Price of Oil Falls on Economic Concerns, Weakening Demand
Oil prices fell on Friday, pressured by economic uncertainty ahead of a possible debt deal in Greece, concerns about China's sluggish manufacturing sector, and weak U.S. petroleum demand.
China's manufacturers had a sluggish start to the year, a survey of purchasing managers showed, weighing on both oil and copper prices.
News that major powers seeking to negotiate an end to Iran's suspected pursuit of nuclear weapons are soon to lay out what Tehran would need to do return to talks added to pressure on oil prices, analysts and brokers said.
There are questions about Europe as far as [oil] demand and yesterday's weak U.S. gasoline demand numbers indicate the economy may not be doing as well as thought, said Phil Flynn, an analyst at PFGBest Research in Chicago.
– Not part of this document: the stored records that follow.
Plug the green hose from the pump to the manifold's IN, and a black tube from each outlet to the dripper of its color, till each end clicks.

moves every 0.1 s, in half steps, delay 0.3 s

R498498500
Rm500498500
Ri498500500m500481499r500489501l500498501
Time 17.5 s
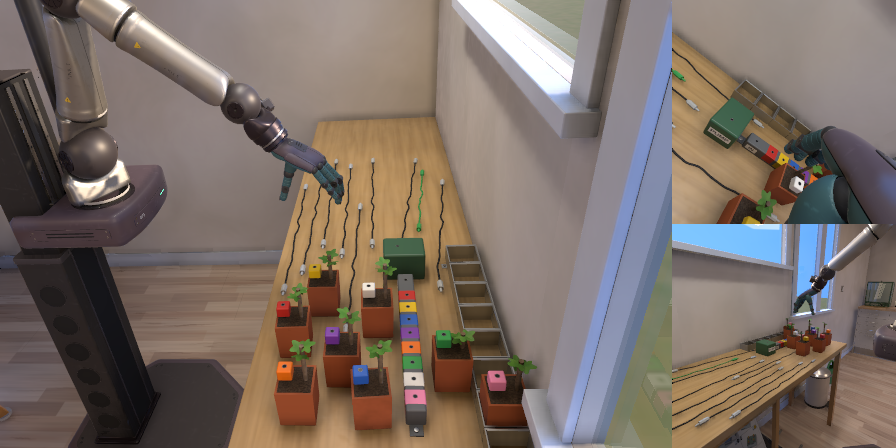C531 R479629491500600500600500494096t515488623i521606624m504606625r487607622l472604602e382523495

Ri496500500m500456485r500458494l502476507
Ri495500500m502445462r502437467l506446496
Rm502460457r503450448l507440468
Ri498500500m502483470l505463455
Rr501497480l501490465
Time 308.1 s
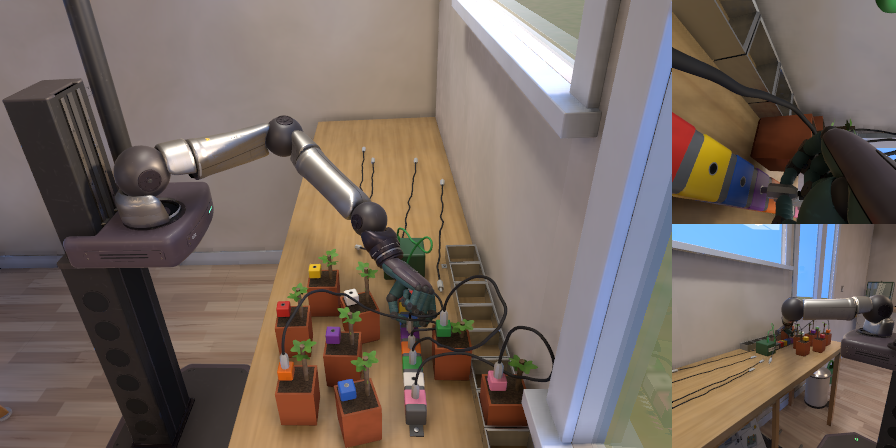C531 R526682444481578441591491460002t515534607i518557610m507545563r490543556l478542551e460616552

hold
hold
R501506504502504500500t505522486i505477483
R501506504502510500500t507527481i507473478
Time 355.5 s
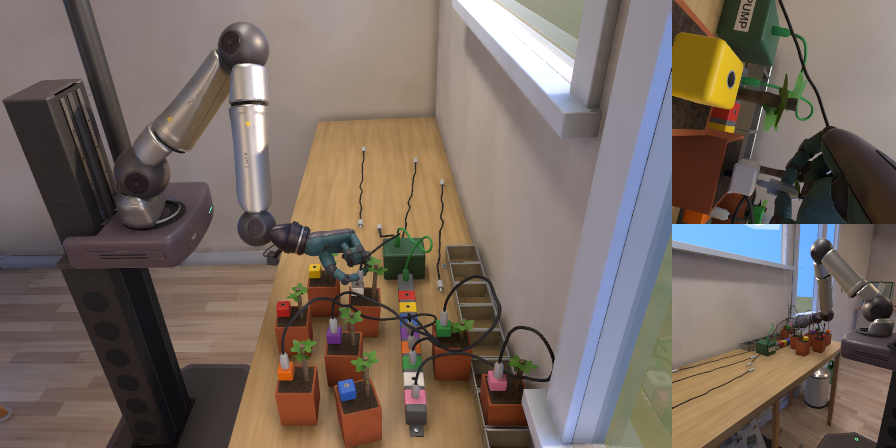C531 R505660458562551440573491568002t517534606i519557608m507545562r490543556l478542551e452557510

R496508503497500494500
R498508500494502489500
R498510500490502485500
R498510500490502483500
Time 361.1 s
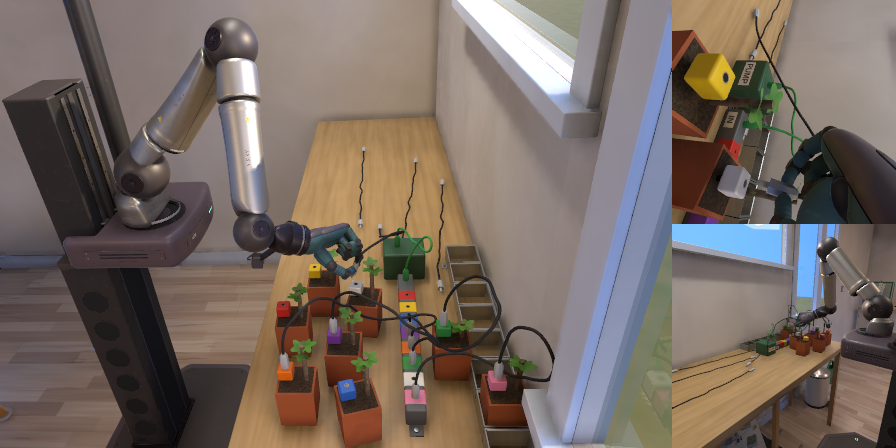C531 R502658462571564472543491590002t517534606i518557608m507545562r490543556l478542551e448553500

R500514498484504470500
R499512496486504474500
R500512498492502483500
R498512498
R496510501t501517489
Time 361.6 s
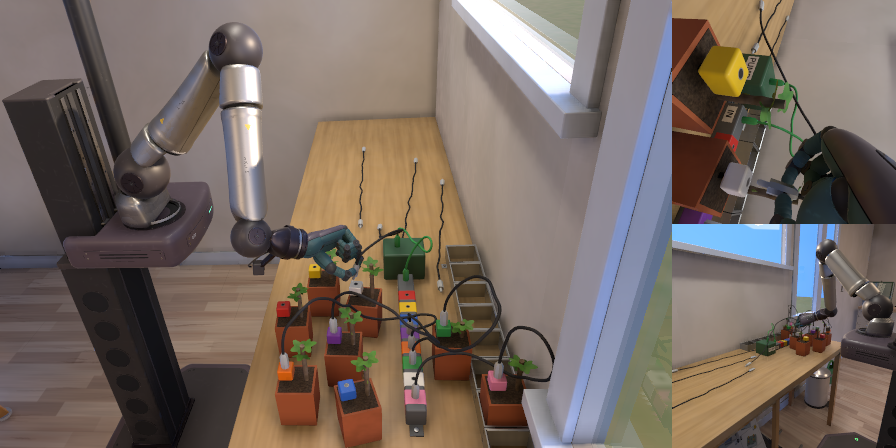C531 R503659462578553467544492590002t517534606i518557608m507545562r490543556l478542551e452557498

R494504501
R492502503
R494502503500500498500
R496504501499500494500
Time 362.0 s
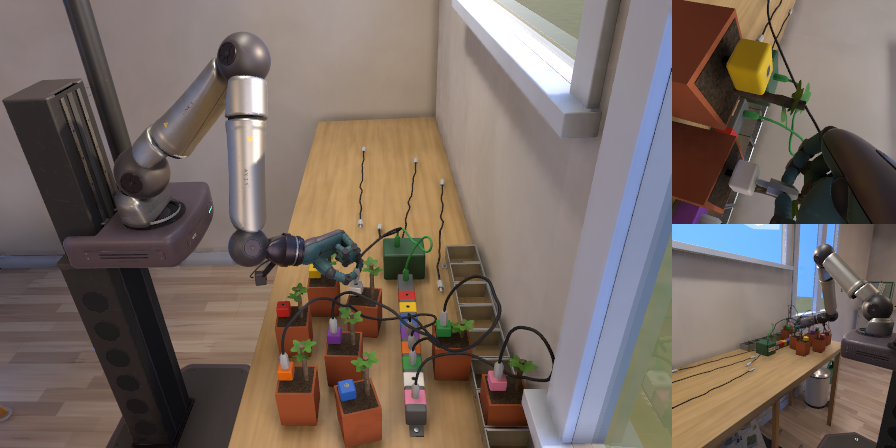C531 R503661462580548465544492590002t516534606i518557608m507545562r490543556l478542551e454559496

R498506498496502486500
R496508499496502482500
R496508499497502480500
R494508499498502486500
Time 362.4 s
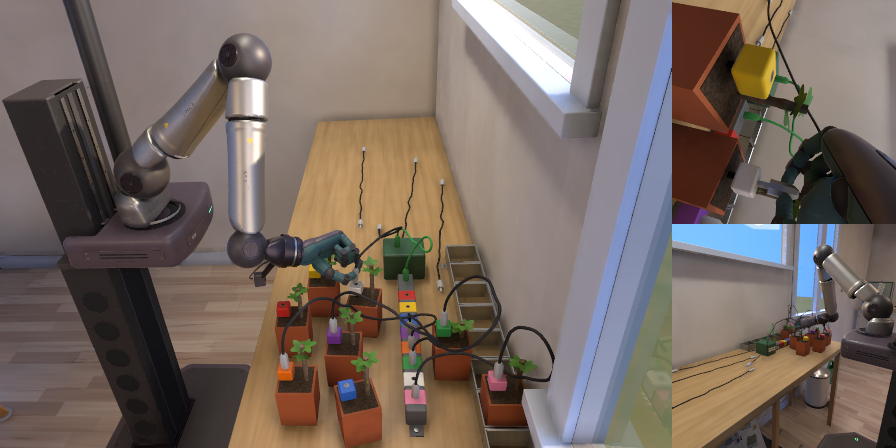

Signs of slowing in Chinese manufacturing didn't help, and there are signs that there are efforts to take some of the tension out of the air on Iran, Flynn added.
In London, ICE Brent March crude settled at $109.86 a barrel, sliding $1.69, or 1.52 percent, having fallen intraday to $109.42, below front-month Brent's 100-day moving average at $109.62. For the week, front-month Brent fell 58 cents, or 0.53 percent.
U.S. February crude settled at $98.46, dropping $1.93, having fallen intraday to $97.91, pushing below the 50-day moving average at $99.07. For the week, front-month U.S. crude dipped 24 cents.
U.S. crude's deficit to Brent widened to $11.53 at the close, from $11.01 on Thursday.
Total Brent trading volume slipped 12 percent from its 30-day average, according to Reuters data. Total U.S. crude dealings were up 22 percent from the 30-day average.
A planned reversal of the Seaway crude oil pipeline in the United States is being delayed two months to June 1, pushing back near-term expectations that the U.S. Midwest crude oil glut will be eased.
U.S. gasoline and heating oil both weakened after Thursday's weekly oil data from the Energy Information Administration showed rising gasoline and total distillate stockpiles and weak demand.
U.S. gasoline demand last week plummeted to the lowest level in more than a decade, the EIA data showed.
Petroleum consumption in December declined 5.9 percent versus December 2010 and total 2011 demand fell 1.2 percent to an average of 18.9 million barrels per day compared with the previous year, the American Petroleum Institute said on Friday.
Iran and Sanctions
Japan pledged to keep cutting purchases of Iranian crude, the clearest public offer of support yet among Asia's big buyers for U.S. efforts to get consumer nations to stop buying Iran's oil.
European Union foreign ministers will assure Greece on Monday that it will still be able to buy oil on reasonable terms after the introduction of a planned EU ban on Iranian crude, a senior Brussels official said.
EU ministers meet on Monday and are expected to announce sanctions on importing Iranian oil.
The expected statement on what terms talks with Iran could be started by major powers Britain, China, France, Germany, Russia, and the United States would be the latest signal the diplomatic path remains open to Iran despite tougher sanctions and speculation of a military strike on its nuclear facilities.
An ally of Iran's supreme leader called for Israel to be punished for killing a nuclear scientist.
French President Nicolas Sarkozy said that time was running out to avoid a military intervention. He appealed to China and Russia to support new sanctions. Russia and China are veto-wielding U.N. Security Council members that have been reluctant to back an oil embargo, let alone military force.